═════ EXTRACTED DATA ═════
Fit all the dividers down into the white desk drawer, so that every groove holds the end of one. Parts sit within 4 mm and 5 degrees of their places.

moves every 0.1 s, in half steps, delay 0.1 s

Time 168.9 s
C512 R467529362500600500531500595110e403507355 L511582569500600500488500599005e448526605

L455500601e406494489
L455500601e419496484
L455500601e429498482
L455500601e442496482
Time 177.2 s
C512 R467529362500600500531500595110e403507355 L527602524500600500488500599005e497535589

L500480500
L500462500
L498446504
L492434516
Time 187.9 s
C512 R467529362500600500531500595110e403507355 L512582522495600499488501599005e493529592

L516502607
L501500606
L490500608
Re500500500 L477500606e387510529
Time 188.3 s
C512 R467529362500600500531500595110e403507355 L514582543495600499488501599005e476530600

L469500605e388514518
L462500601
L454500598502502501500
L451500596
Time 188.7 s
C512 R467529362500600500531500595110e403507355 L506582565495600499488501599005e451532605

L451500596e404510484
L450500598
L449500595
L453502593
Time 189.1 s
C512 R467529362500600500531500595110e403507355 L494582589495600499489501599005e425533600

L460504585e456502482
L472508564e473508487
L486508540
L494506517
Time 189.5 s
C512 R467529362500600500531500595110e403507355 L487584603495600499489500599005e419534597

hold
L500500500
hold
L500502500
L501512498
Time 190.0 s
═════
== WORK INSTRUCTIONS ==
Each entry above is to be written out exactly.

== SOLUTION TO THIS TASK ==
Fit all the dividers down into the white desk drawer, so that every groove holds the end of one. Parts sit within 4 mm and 5 degrees of their places.

moves every 0.1 s, in half steps, delay 0.1 s

Time 168.9 s
C512 R467529362500600500531500595110e403507355 L511582569500600500488500599005e448526605

L455500601e406494489
L455500601e419496484
L455500601e429498482
L455500601e442496482
Time 177.2 s
C512 R467529362500600500531500595110e403507355 L527602524500600500488500599005e497535589

L500480500
L500462500
L498446504
L492434516
Time 187.9 s
C512 R467529362500600500531500595110e403507355 L512582522495600499488501599005e493529592

L516502607
L501500606
L490500608
Re500500500 L477500606e387510529
Time 188.3 s
C512 R467529362500600500531500595110e403507355 L514582543495600499488501599005e476530600

L469500605e388514518
L462500601
L454500598502502501500
L451500596
Time 188.7 s
C512 R467529362500600500531500595110e403507355 L506582565495600499488501599005e451532605

L451500596e404510484
L450500598
L449500595
L453502593
Time 189.1 s
C512 R467529362500600500531500595110e403507355 L494582589495600499489501599005e425533600

L460504585e456502482
L472508564e473508487
L486508540
L494506517
Time 189.5 s
C512 R467529362500600500531500595110e403507355 L487584603495600499489500599005e419534597

hold
L500500500
hold
L500502500
L501512498
Time 190.0 s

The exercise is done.